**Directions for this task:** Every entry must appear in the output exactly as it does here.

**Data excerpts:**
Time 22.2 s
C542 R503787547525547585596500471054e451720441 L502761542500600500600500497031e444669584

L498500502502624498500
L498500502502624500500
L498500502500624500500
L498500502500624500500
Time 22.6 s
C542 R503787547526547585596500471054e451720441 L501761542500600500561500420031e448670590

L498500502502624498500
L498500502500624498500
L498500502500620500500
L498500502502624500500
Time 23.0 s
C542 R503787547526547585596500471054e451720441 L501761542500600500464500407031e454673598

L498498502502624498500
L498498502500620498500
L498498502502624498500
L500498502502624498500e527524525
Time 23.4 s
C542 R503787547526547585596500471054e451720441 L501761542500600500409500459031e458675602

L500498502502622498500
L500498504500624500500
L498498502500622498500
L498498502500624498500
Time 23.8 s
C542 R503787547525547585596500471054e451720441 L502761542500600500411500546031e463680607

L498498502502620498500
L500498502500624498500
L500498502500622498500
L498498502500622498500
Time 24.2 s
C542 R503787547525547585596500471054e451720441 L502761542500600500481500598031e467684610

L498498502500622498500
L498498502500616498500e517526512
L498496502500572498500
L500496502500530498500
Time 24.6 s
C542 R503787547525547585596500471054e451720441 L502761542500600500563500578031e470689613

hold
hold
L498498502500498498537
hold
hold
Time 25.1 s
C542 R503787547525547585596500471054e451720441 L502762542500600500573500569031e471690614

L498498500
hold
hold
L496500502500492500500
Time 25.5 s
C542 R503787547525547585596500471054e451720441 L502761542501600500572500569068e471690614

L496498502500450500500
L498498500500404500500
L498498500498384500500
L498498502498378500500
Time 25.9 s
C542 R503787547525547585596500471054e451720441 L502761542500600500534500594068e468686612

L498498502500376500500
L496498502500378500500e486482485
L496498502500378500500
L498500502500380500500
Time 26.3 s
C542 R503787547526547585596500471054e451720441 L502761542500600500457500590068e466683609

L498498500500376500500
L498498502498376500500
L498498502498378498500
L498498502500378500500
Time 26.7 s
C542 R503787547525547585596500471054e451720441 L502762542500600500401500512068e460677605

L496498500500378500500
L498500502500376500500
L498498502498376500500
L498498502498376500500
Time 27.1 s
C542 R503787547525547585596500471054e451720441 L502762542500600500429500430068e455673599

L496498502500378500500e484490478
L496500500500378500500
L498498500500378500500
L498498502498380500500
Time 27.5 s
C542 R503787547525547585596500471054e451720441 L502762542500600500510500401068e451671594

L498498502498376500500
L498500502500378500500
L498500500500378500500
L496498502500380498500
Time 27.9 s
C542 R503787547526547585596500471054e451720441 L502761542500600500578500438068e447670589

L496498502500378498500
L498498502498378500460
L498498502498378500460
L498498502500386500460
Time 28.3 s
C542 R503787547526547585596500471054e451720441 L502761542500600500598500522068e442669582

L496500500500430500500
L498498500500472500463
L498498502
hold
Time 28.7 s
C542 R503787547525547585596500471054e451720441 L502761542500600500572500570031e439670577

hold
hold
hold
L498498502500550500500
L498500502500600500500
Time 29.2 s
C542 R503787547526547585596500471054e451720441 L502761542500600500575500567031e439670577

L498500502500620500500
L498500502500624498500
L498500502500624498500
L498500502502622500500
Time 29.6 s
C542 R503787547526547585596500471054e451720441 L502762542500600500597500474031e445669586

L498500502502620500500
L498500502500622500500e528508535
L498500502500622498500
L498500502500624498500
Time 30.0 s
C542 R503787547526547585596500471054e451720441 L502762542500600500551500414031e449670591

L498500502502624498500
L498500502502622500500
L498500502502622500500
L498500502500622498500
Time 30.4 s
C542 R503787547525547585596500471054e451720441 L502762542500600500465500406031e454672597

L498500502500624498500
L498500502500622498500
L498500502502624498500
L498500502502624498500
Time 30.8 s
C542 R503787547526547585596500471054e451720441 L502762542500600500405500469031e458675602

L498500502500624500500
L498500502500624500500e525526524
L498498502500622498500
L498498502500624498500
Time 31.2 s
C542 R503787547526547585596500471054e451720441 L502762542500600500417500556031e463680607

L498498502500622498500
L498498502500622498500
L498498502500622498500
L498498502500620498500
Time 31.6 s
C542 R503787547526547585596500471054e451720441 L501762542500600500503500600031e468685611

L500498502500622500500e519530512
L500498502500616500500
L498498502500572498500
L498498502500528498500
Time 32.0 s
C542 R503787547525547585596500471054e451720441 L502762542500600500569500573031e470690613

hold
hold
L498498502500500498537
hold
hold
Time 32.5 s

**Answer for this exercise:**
Time 22.2 s
C542 R503787547525547585596500471054e451720441 L502761542500600500600500497031e444669584

L498500502502624498500
L498500502502624500500
L498500502500624500500
L498500502500624500500
Time 22.6 s
C542 R503787547526547585596500471054e451720441 L501761542500600500561500420031e448670590

L498500502502624498500
L498500502500624498500
L498500502500620500500
L498500502502624500500
Time 23.0 s
C542 R503787547526547585596500471054e451720441 L501761542500600500464500407031e454673598

L498498502502624498500
L498498502500620498500
L498498502502624498500
L500498502502624498500e527524525
Time 23.4 s
C542 R503787547526547585596500471054e451720441 L501761542500600500409500459031e458675602

L500498502502622498500
L500498504500624500500
L498498502500622498500
L498498502500624498500
Time 23.8 s
C542 R503787547525547585596500471054e451720441 L502761542500600500411500546031e463680607

L498498502502620498500
L500498502500624498500
L500498502500622498500
L498498502500622498500
Time 24.2 s
C542 R503787547525547585596500471054e451720441 L502761542500600500481500598031e467684610

L498498502500622498500
L498498502500616498500e517526512
L498496502500572498500
L500496502500530498500
Time 24.6 s
C542 R503787547525547585596500471054e451720441 L502761542500600500563500578031e470689613

hold
hold
L498498502500498498537
hold
hold
Time 25.1 s
C542 R503787547525547585596500471054e451720441 L502762542500600500573500569031e471690614

L498498500
hold
hold
L496500502500492500500
Time 25.5 s
C542 R503787547525547585596500471054e451720441 L502761542501600500572500569068e471690614

L496498502500450500500
L498498500500404500500
L498498500498384500500
L498498502498378500500
Time 25.9 s
C542 R503787547525547585596500471054e451720441 L502761542500600500534500594068e468686612

L498498502500376500500
L496498502500378500500e486482485
L496498502500378500500
L498500502500380500500
Time 26.3 s
C542 R503787547526547585596500471054e451720441 L502761542500600500457500590068e466683609

L498498500500376500500
L498498502498376500500
L498498502498378498500
L498498502500378500500
Time 26.7 s
C542 R503787547525547585596500471054e451720441 L502762542500600500401500512068e460677605

L496498500500378500500
L498500502500376500500
L498498502498376500500
L498498502498376500500
Time 27.1 s
C542 R503787547525547585596500471054e451720441 L502762542500600500429500430068e455673599

L496498502500378500500e484490478
L496500500500378500500
L498498500500378500500
L498498502498380500500
Time 27.5 s
C542 R503787547525547585596500471054e451720441 L502762542500600500510500401068e451671594

L498498502498376500500
L498500502500378500500
L498500500500378500500
L496498502500380498500
Time 27.9 s
C542 R503787547526547585596500471054e451720441 L502761542500600500578500438068e447670589

L496498502500378498500
L498498502498378500460
L498498502498378500460
L498498502500386500460
Time 28.3 s
C542 R503787547526547585596500471054e451720441 L502761542500600500598500522068e442669582

L496500500500430500500
L498498500500472500463
L498498502
hold
Time 28.7 s
C542 R503787547525547585596500471054e451720441 L502761542500600500572500570031e439670577

hold
hold
hold
L498498502500550500500
L498500502500600500500
Time 29.2 s
C542 R503787547526547585596500471054e451720441 L502761542500600500575500567031e439670577

L498500502500620500500
L498500502500624498500
L498500502500624498500
L498500502502622500500
Time 29.6 s
C542 R503787547526547585596500471054e451720441 L502762542500600500597500474031e445669586

L498500502502620500500
L498500502500622500500e528508535
L498500502500622498500
L498500502500624498500
Time 30.0 s
C542 R503787547526547585596500471054e451720441 L502762542500600500551500414031e449670591

L498500502502624498500
L498500502502622500500
L498500502502622500500
L498500502500622498500
Time 30.4 s
C542 R503787547525547585596500471054e451720441 L502762542500600500465500406031e454672597

L498500502500624498500
L498500502500622498500
L498500502502624498500
L498500502502624498500
Time 30.8 s
C542 R503787547526547585596500471054e451720441 L502762542500600500405500469031e458675602

L498500502500624500500
L498500502500624500500e525526524
L498498502500622498500
L498498502500624498500
Time 31.2 s
C542 R503787547526547585596500471054e451720441 L502762542500600500417500556031e463680607

L498498502500622498500
L498498502500622498500
L498498502500622498500
L498498502500620498500
Time 31.6 s
C542 R503787547526547585596500471054e451720441 L501762542500600500503500600031e468685611

L500498502500622500500e519530512
L500498502500616500500
L498498502500572498500
L498498502500528498500
Time 32.0 s
C542 R503787547525547585596500471054e451720441 L502762542500600500569500573031e470690613

hold
hold
L498498502500500498537
hold
hold
Time 32.5 s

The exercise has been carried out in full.